Не выдерживает человек божьего зова — этого толчка к благородству и, чувствуя, что не выдерживает, инстинктивно, почти автоматически прячется в мерзость. Эта ниточка накрепко связывает праведника с безобразником: потянешь одно — вытянешь другое.
Скот, подцепивший грязную болезнь, это нормальный скот; но скот, намеренно заражающий грязной болезнью ничего не подозревающую девушку, — это уже в известной мере праведник, пытающийся понять в самом себе скота, то есть через скотство разбудить в себе раскаяние. Возникает фантастическая духовная ситуация: правда лжи.
«Моя двойственность, моя раздвоенность… заключалась не столько в той лжи, которую говорили мои губы, сколько в той правдивости, с которой всколыхнулось во мне естество наглого молодчины и ухаря».
Душа шкодливого гимназиста 1916 года (психологический ввод в ситуацию романа) явно пропущена здесь через психоанализ, весьма популярный в России в 20-е годы. В 30-е, когда это написано, видны уже и всемирно-исторические следствия такого освобождения «естества». Пока качели с ангелом и чертом качаются в душе отдельного человека, это еще «лирика», но когда эти качели захватывают миллионы душ, — это уже «эпос».

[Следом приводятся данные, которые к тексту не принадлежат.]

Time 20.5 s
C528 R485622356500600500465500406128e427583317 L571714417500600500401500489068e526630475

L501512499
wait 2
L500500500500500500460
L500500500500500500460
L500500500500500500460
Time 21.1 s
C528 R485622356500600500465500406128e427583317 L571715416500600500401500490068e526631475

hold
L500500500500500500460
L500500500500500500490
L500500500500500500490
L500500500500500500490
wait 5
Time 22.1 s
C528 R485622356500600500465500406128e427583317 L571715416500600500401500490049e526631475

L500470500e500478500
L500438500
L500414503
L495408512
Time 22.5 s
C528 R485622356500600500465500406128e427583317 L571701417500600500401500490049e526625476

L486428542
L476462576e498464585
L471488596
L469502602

А ведь «наглый молодчина и ухарь» потому так хватается за эту роль, что убежден: подобным образом ведут себя «все». То есть он уверен, что все — скоты, и хочет быть в стаде.

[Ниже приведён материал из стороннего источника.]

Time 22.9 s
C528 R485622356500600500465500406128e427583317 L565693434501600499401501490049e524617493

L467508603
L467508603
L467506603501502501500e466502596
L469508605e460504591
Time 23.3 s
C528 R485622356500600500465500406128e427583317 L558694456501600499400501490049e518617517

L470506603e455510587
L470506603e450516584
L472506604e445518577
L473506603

Но когда он благородничает, он ведь тоже желает быть не хуже других, ибо он видит, что все благородничают перед тем, как сорваться в скотство.
Все так и все эдак — речь уже не о душе отдельного человека: писатель 30-х годов задумывается о ходе Истории, гул которой сотрясает тысячелетия.
«Милые и добрые пророки! Не трогайте вы нас; не распаляйте вы в наших душах возвышенных и человечнейших чувств и не делайте вообще никаких попыток сделать нас лучше. Ибо видите вы: пока мы плохи, мы ограничиваемся мелким подличаньем, — когда становимся лучше — мы идем убивать… Это стремление взвить душевные качели в сторону человечности и неизменно возникающий из него отлет в сторону зверства проходит чудесной и в то же время кровавой полосой сквозь всю историю человечества…».